Megabucks Results
On Monday night, February 3, 2025, the Megabucks draw in Massachusetts produced a notable return: 03 09 15 26 37 41 after days of absence. Against an expected cadence of 1 in 7,059,052 draws, the gap registers as a clear deviation in timing that merits documentation in the historical record.
Winning numbers for 1 draw on February 3, 2025 in Massachusetts.
Draw times: Evening.
Our take on the Megabucks results
February 3, 2025Megabucks report — Monday night, February 3, 2025: 03 09 15 26 37 41 shows a notable pattern
On Monday night, February 3, 2025, the Megabucks draw in Massachusetts produced a notable return: 03 09 15 26 37 41 after days of absence. Against an expected cadence of 1 in 7,059,052 draws, the gap registers as a clear deviation in timing that merits documentation in the historical record.
Overview
On Monday night, February 3, 2025, the Megabucks draw in Massachusetts produced a notable return: 03 09 15 26 37 41 after days of absence. Against an expected cadence of 1 in 7,059,052 draws, the gap registers as a clear deviation in timing that merits documentation in the historical record.
Combo Profile
As a number pattern, 03 09 15 26 37 41 uses 6 distinct numbers and a wide spread from 3 to 41.
Why Droughts Matter
Extended absences are context, not a forecast - they show where spacing departs from typical cadence. They make variance visible across extended windows.
Data Notes
Specifically: this report documents observed outcomes for Monday night, February 3, 2025 with reference to historical frequency baselines. This is descriptive, not predictive.
From Stepzero
In summary: this reporting is shaped to keep a calm, evidence-first record as a reference point for continuity. The goal is clarity and stability.
Additional Context
Distribution analysis depends on consistent documentation. Each draw updates the record, allowing analysts to test whether deviations persist, reverse, or revert to expected ranges.

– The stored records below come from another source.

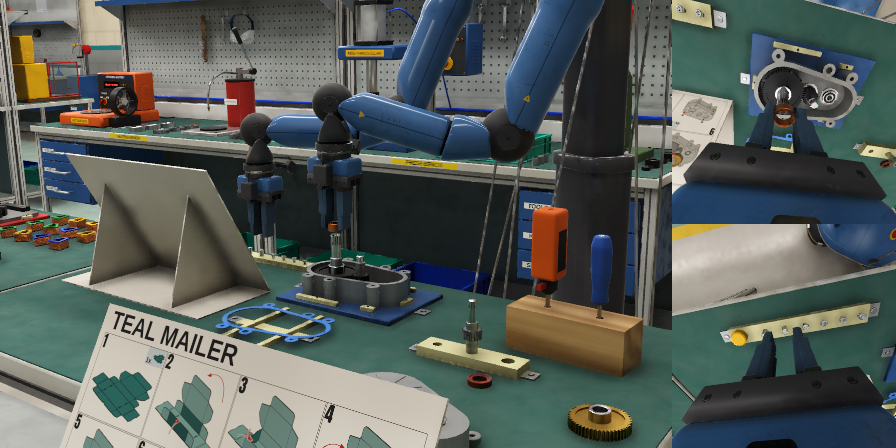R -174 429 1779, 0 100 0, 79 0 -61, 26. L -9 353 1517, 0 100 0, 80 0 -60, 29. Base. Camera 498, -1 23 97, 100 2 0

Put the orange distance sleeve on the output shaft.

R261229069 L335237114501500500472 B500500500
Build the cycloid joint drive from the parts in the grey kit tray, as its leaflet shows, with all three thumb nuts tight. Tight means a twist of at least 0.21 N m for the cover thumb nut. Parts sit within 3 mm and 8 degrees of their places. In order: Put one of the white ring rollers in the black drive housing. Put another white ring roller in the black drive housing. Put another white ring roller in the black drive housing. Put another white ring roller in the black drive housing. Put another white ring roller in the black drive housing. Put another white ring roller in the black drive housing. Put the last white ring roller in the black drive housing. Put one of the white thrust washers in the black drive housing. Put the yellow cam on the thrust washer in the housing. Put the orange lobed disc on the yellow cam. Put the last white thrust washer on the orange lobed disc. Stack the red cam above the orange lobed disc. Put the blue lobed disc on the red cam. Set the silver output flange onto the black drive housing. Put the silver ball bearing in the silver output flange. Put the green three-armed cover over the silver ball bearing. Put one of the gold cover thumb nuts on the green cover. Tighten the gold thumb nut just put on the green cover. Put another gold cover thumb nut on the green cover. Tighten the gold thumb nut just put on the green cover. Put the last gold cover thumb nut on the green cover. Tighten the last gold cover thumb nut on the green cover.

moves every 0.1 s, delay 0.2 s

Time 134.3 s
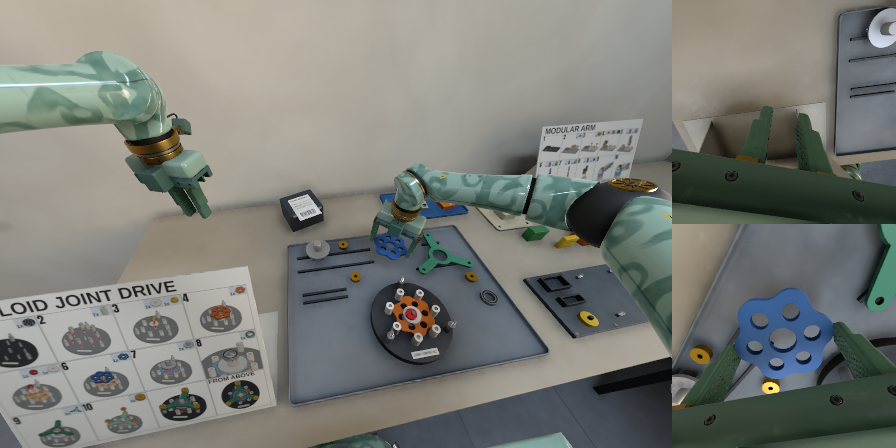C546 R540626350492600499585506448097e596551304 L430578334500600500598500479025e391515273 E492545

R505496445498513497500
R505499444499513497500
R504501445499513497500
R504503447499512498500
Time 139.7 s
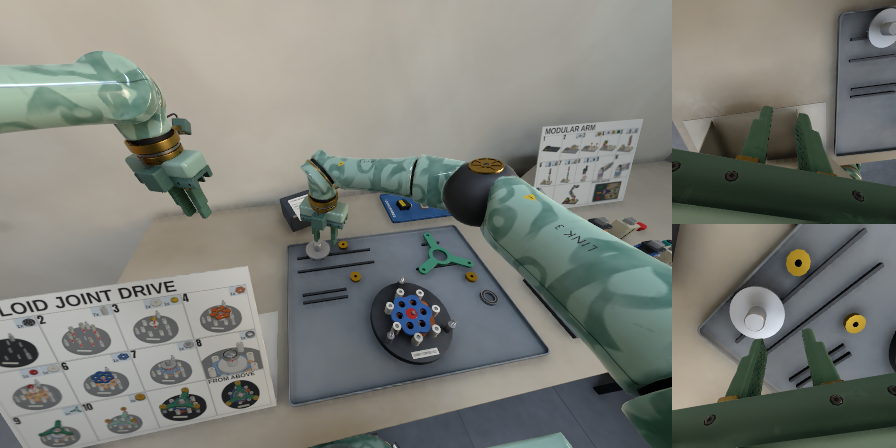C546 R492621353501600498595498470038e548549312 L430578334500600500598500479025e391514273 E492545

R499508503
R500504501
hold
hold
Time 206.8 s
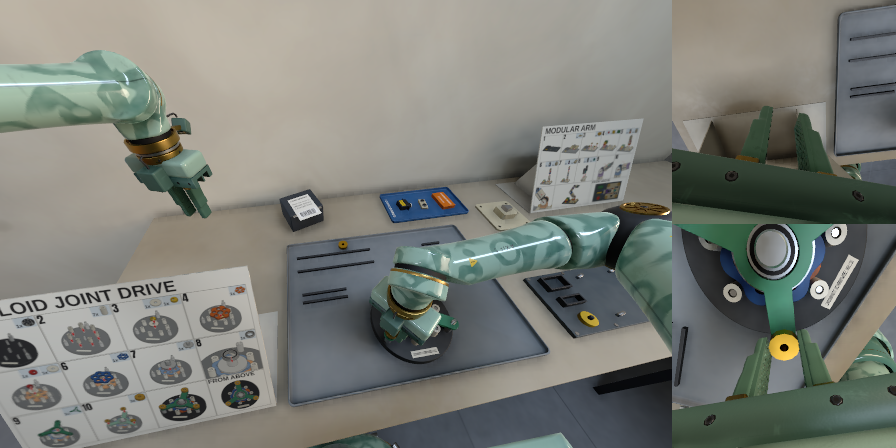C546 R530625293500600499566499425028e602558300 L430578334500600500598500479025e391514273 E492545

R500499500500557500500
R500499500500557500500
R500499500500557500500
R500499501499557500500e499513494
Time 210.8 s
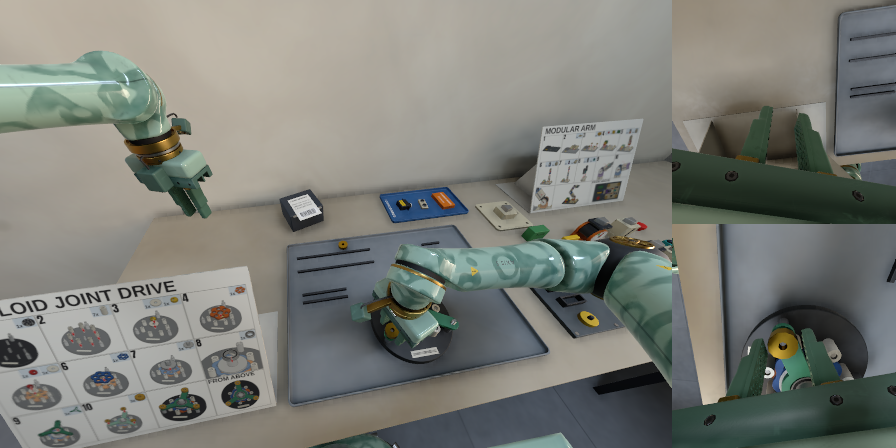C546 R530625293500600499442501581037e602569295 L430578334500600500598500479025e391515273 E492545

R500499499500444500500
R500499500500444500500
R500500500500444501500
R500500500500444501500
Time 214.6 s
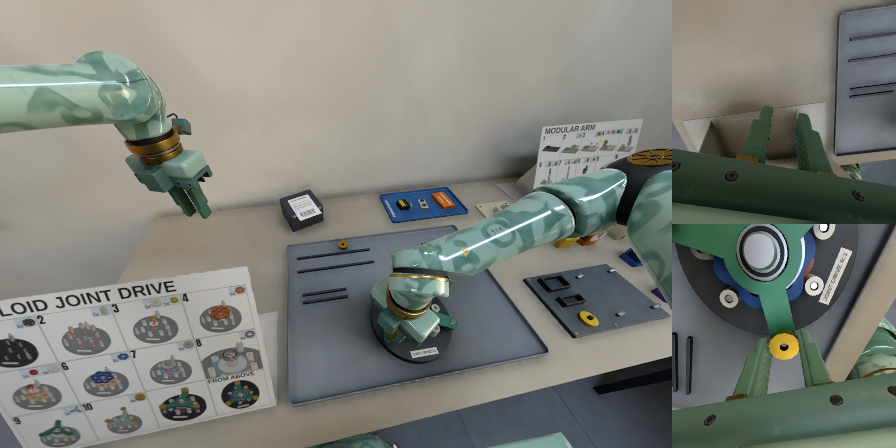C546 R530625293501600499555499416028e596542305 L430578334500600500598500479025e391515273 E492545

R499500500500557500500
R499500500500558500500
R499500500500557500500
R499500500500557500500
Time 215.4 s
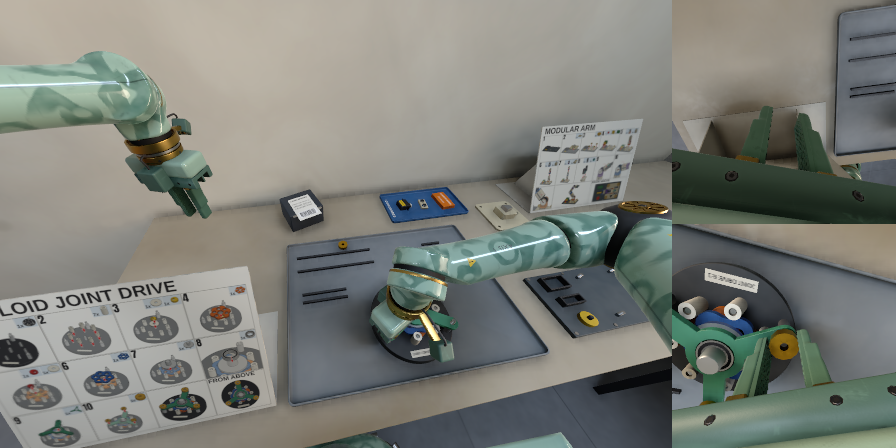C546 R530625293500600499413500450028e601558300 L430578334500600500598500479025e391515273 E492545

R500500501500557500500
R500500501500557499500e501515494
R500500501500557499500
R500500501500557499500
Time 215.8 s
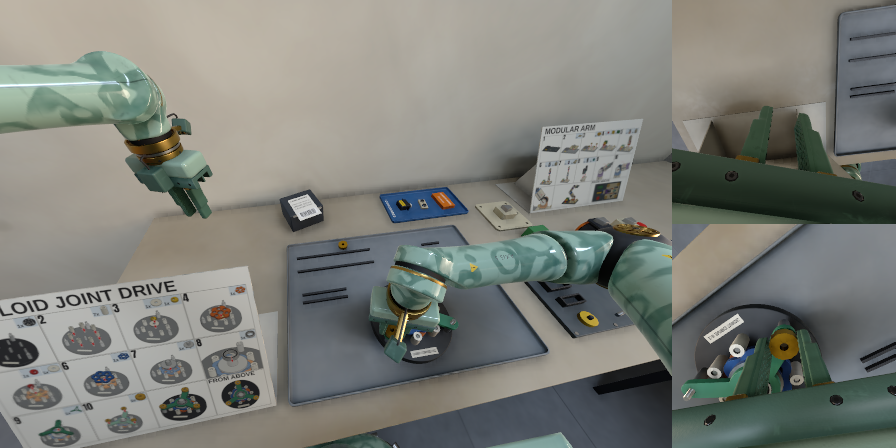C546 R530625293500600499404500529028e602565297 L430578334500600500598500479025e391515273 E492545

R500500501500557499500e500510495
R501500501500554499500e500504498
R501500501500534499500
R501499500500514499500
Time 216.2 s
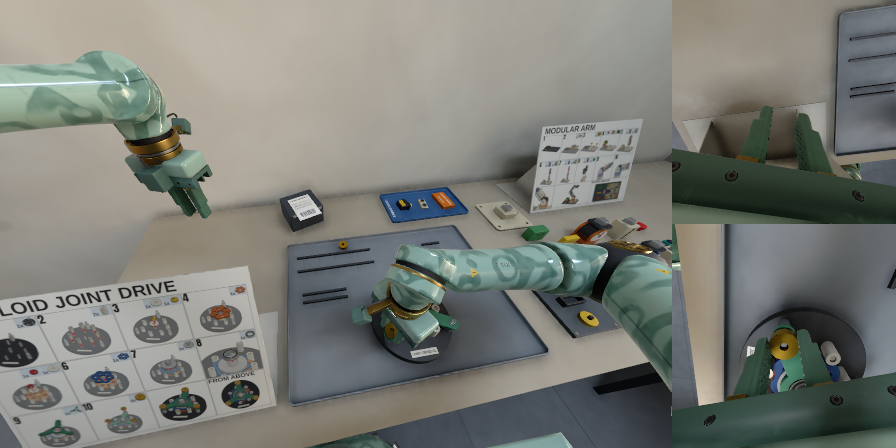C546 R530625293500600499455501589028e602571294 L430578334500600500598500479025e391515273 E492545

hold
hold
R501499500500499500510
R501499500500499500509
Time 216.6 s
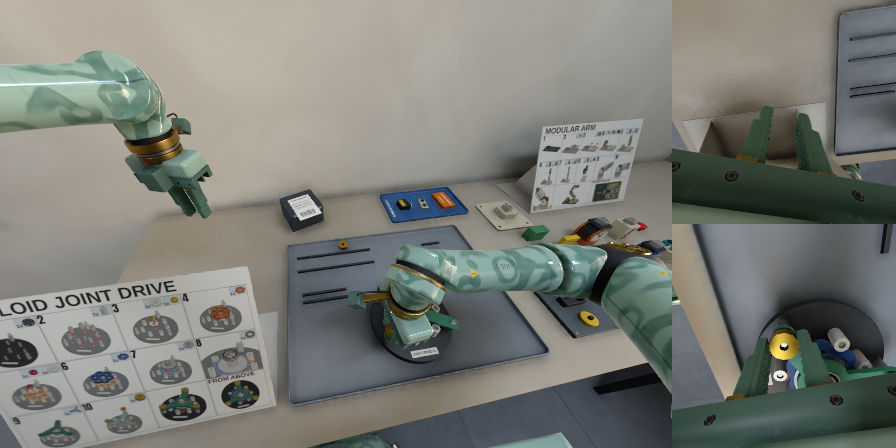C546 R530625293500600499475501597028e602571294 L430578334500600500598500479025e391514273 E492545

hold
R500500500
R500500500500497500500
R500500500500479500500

Context improves with scale. As more draws accumulate, isolated anomalies either normalize into baseline rates or reveal persistent deviations that warrant closer monitoring.
Long-horizon tracking is the only reliable way to separate short-term noise from persistent drift. By logging each outcome against its expected cadence, the system builds a distribution profile that becomes more stable as the sample grows.
Adding to the Long-Term Record
With its return, 03 09 15 26 37 41 contributes another meaningful data point to the historical dataset. Each draw - whether routine or statistically unusual - refines the long-term view of how large random systems behave over time.